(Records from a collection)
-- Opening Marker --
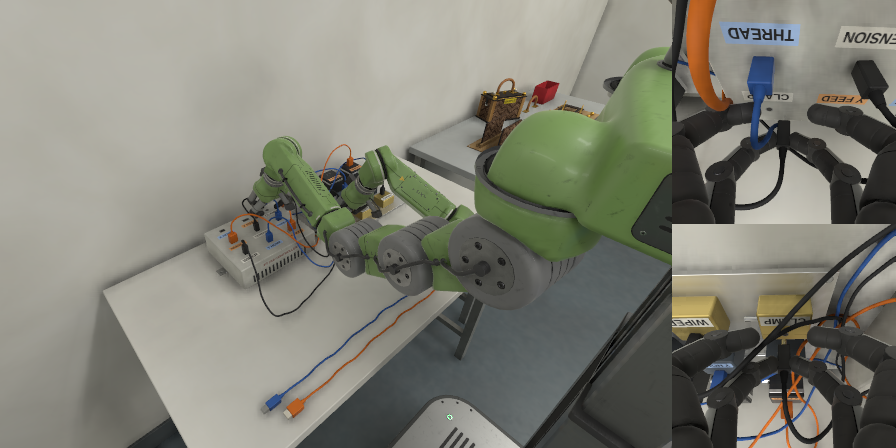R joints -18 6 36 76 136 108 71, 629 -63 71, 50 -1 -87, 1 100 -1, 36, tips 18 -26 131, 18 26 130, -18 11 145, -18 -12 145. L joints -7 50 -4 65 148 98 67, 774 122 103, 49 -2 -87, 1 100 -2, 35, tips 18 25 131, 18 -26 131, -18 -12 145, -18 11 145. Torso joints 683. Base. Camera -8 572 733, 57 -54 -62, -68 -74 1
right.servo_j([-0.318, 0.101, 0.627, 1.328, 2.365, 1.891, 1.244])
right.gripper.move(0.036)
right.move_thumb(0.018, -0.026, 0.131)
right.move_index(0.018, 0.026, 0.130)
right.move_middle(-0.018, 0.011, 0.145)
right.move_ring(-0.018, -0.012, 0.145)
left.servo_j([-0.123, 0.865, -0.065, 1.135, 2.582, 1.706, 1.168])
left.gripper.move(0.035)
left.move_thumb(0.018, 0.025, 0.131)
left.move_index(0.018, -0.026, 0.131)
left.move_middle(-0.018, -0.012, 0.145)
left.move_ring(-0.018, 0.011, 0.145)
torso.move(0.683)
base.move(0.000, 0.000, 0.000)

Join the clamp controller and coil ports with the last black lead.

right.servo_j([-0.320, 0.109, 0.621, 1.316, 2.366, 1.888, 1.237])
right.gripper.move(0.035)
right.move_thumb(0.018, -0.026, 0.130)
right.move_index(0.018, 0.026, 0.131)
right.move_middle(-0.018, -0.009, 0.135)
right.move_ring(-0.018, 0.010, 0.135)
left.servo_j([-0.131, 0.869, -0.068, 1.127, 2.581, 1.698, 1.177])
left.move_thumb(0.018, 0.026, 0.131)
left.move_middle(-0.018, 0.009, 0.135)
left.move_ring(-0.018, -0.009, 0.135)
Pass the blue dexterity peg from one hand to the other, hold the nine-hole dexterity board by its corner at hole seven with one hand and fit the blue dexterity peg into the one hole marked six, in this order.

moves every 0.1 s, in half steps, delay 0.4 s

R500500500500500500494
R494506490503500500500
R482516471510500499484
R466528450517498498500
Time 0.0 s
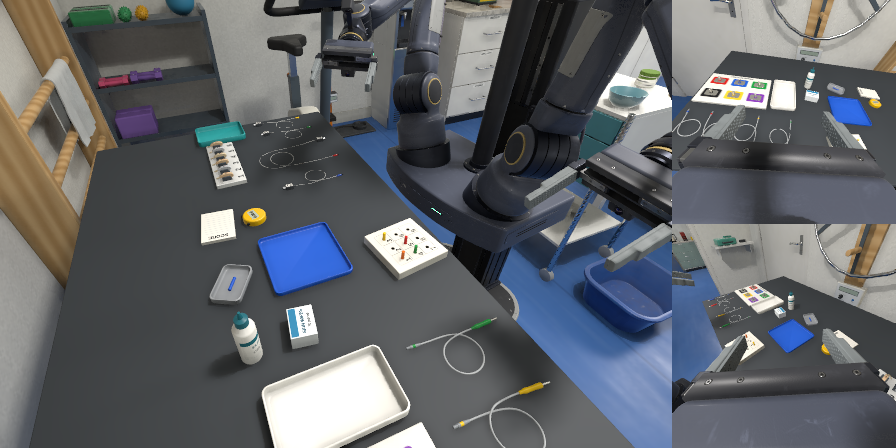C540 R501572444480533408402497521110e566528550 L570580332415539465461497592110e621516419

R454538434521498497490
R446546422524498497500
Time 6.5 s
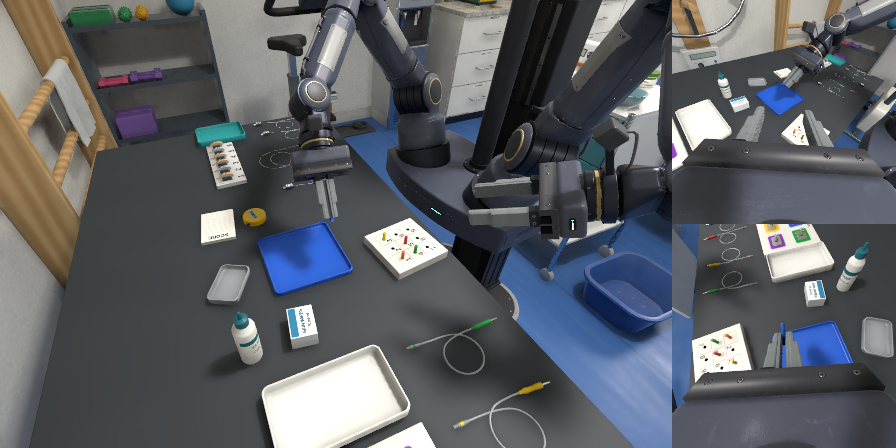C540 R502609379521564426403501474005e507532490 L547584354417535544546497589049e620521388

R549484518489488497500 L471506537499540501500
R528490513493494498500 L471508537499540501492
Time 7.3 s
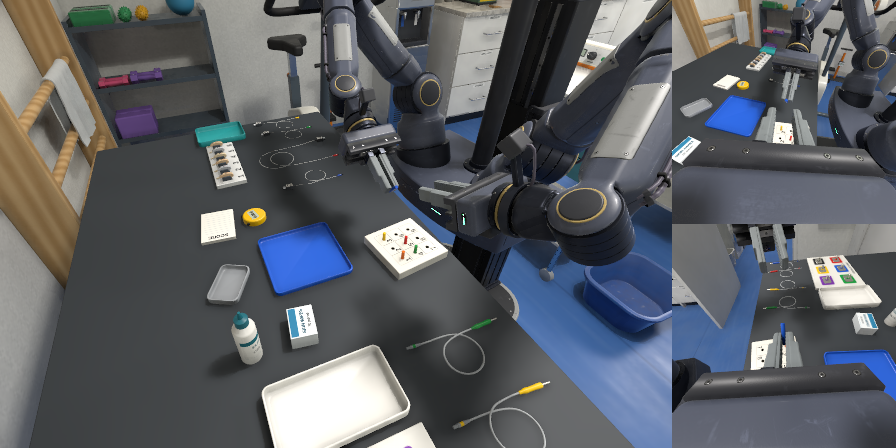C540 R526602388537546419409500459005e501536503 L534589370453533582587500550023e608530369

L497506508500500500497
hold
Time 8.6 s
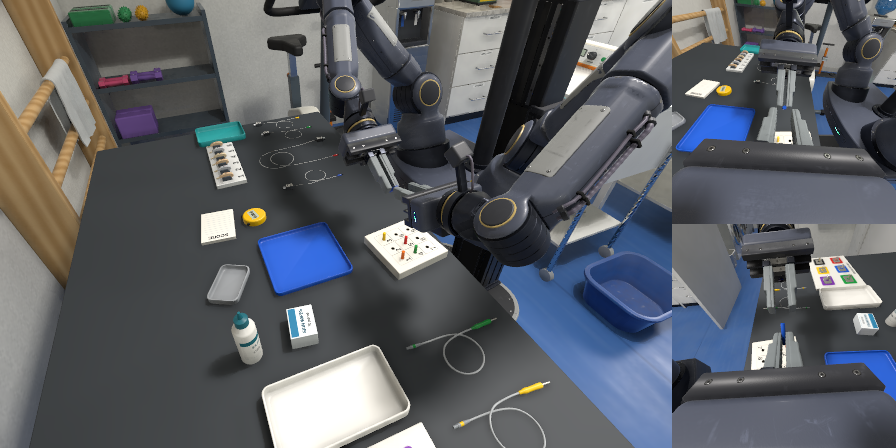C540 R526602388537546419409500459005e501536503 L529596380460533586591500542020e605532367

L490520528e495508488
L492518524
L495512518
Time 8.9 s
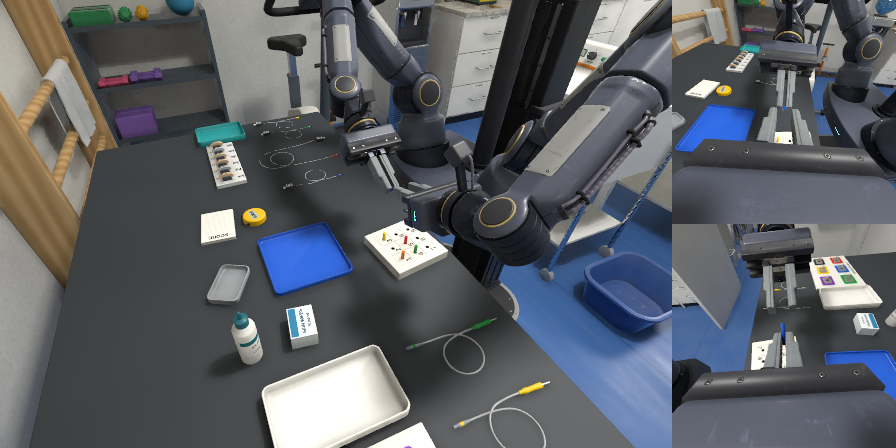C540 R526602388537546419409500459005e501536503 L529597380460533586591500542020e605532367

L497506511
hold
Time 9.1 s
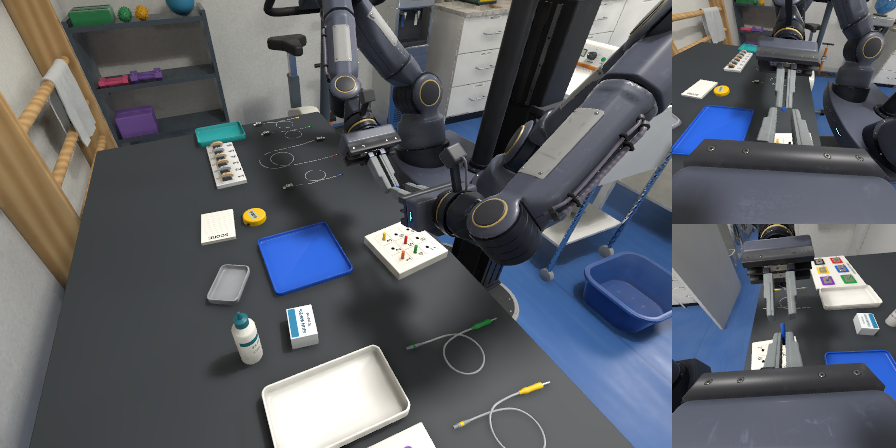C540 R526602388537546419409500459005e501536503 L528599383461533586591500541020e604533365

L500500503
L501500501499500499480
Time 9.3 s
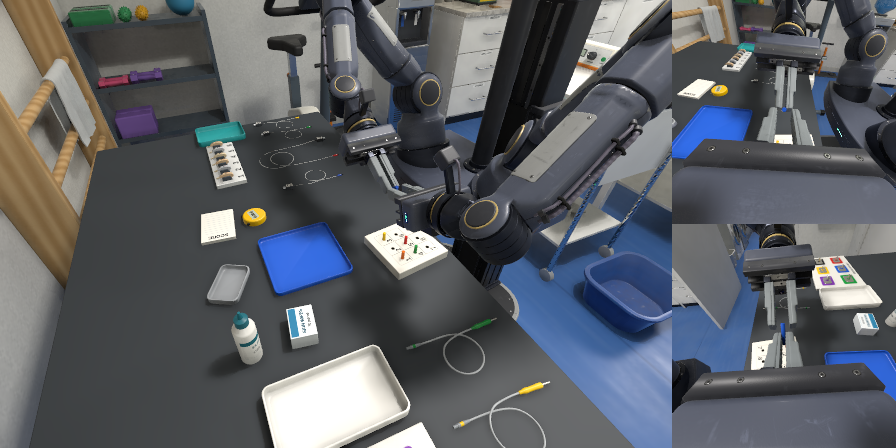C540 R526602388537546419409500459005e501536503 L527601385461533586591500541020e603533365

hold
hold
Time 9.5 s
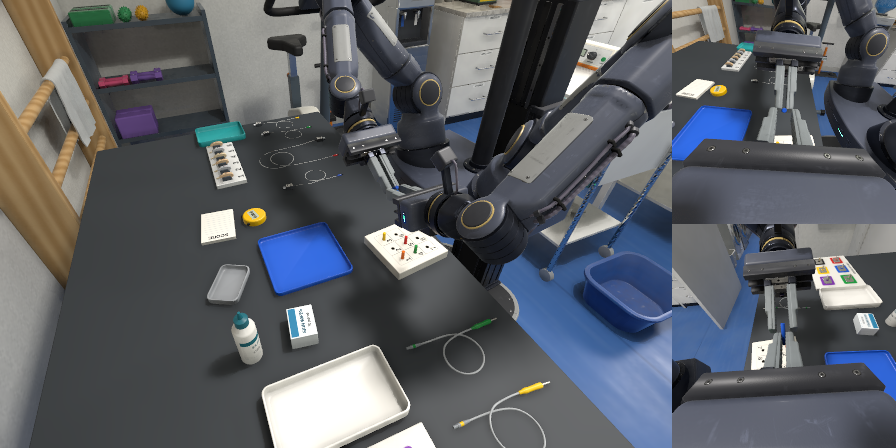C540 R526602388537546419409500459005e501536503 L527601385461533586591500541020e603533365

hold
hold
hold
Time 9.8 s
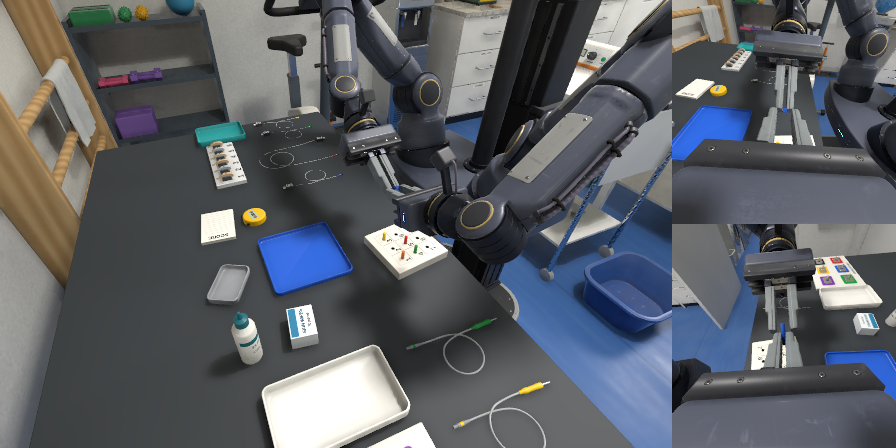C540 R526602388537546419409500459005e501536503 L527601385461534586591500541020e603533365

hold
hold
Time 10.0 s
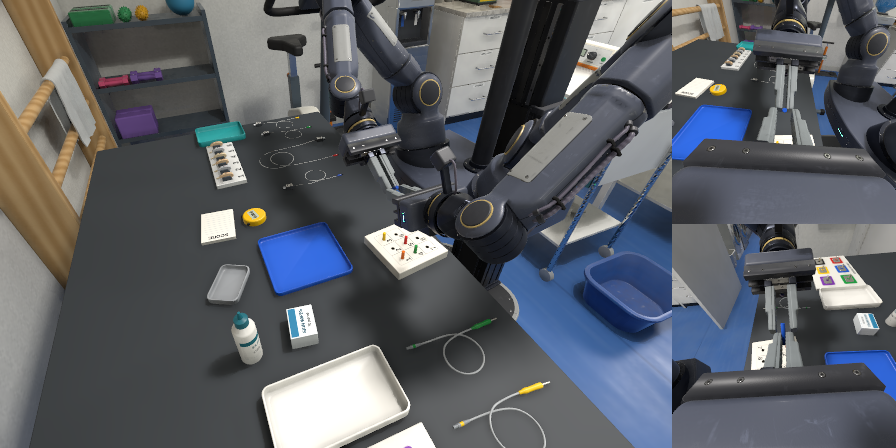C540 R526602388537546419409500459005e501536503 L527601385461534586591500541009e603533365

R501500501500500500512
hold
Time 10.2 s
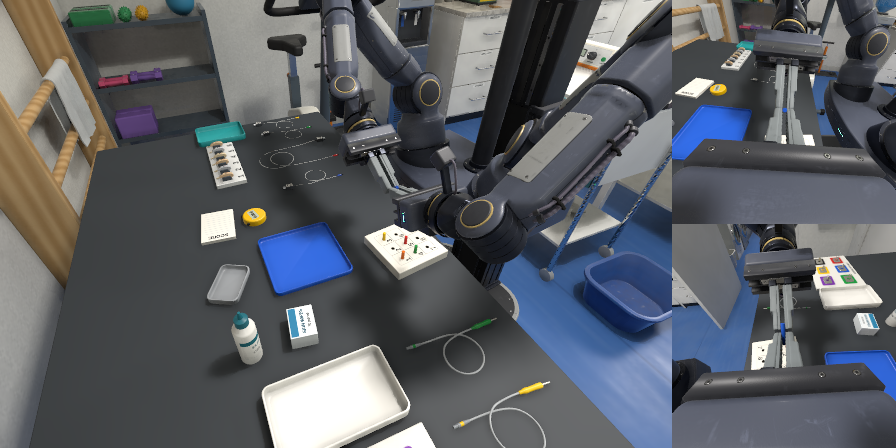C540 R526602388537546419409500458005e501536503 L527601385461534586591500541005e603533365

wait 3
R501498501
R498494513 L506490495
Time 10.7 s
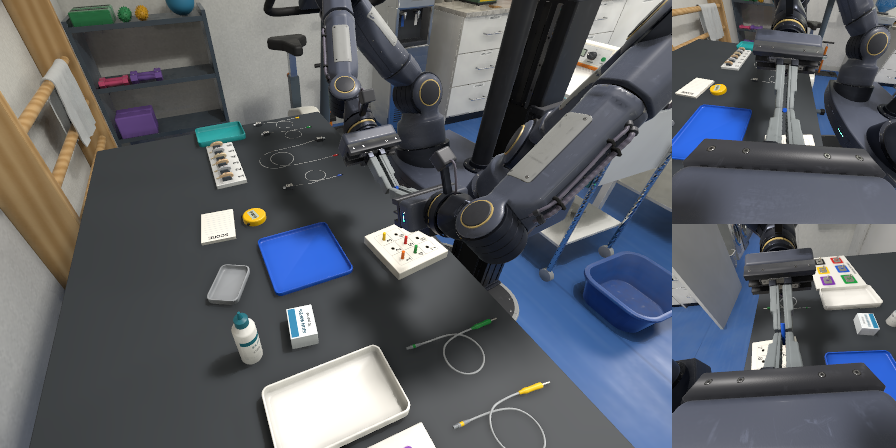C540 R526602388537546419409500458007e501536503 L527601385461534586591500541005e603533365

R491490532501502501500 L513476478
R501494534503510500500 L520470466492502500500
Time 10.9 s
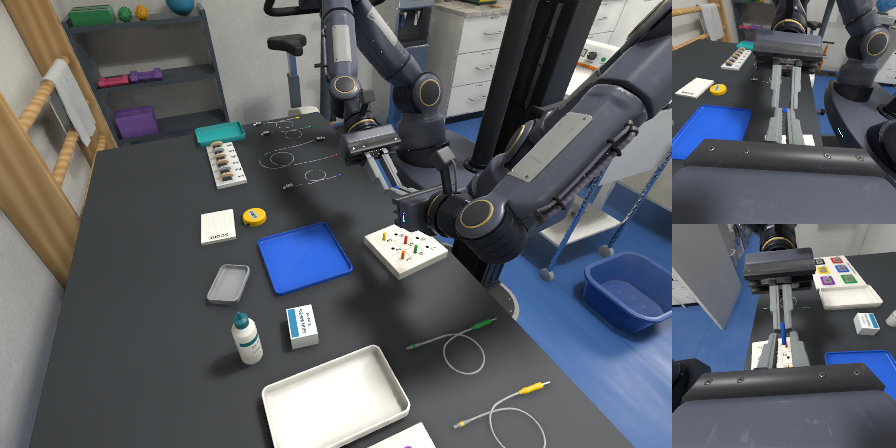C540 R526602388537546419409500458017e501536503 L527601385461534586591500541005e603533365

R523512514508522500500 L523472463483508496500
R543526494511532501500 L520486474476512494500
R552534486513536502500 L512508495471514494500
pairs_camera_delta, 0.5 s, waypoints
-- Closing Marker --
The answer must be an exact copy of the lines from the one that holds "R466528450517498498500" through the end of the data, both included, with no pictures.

R466528450517498498500
Time 0.0 s
C540 R501572444480533408402497521110e566528550 L570580332415539465461497592110e621516419

R454538434521498497490
R446546422524498497500
Time 6.5 s
C540 R502609379521564426403501474005e507532490 L547584354417535544546497589049e620521388

R549484518489488497500 L471506537499540501500
R528490513493494498500 L471508537499540501492
Time 7.3 s
C540 R526602388537546419409500459005e501536503 L534589370453533582587500550023e608530369

L497506508500500500497
hold
Time 8.6 s
C540 R526602388537546419409500459005e501536503 L529596380460533586591500542020e605532367

L490520528e495508488
L492518524
L495512518
Time 8.9 s
C540 R526602388537546419409500459005e501536503 L529597380460533586591500542020e605532367

L497506511
hold
Time 9.1 s
C540 R526602388537546419409500459005e501536503 L528599383461533586591500541020e604533365

L500500503
L501500501499500499480
Time 9.3 s
C540 R526602388537546419409500459005e501536503 L527601385461533586591500541020e603533365

hold
hold
Time 9.5 s
C540 R526602388537546419409500459005e501536503 L527601385461533586591500541020e603533365

hold
hold
hold
Time 9.8 s
C540 R526602388537546419409500459005e501536503 L527601385461534586591500541020e603533365

hold
hold
Time 10.0 s
C540 R526602388537546419409500459005e501536503 L527601385461534586591500541009e603533365

R501500501500500500512
hold
Time 10.2 s
C540 R526602388537546419409500458005e501536503 L527601385461534586591500541005e603533365

wait 3
R501498501
R498494513 L506490495
Time 10.7 s
C540 R526602388537546419409500458007e501536503 L527601385461534586591500541005e603533365

R491490532501502501500 L513476478
R501494534503510500500 L520470466492502500500
Time 10.9 s
C540 R526602388537546419409500458017e501536503 L527601385461534586591500541005e603533365

R523512514508522500500 L523472463483508496500
R543526494511532501500 L520486474476512494500
R552534486513536502500 L512508495471514494500
pairs_camera_delta, 0.5 s, waypoints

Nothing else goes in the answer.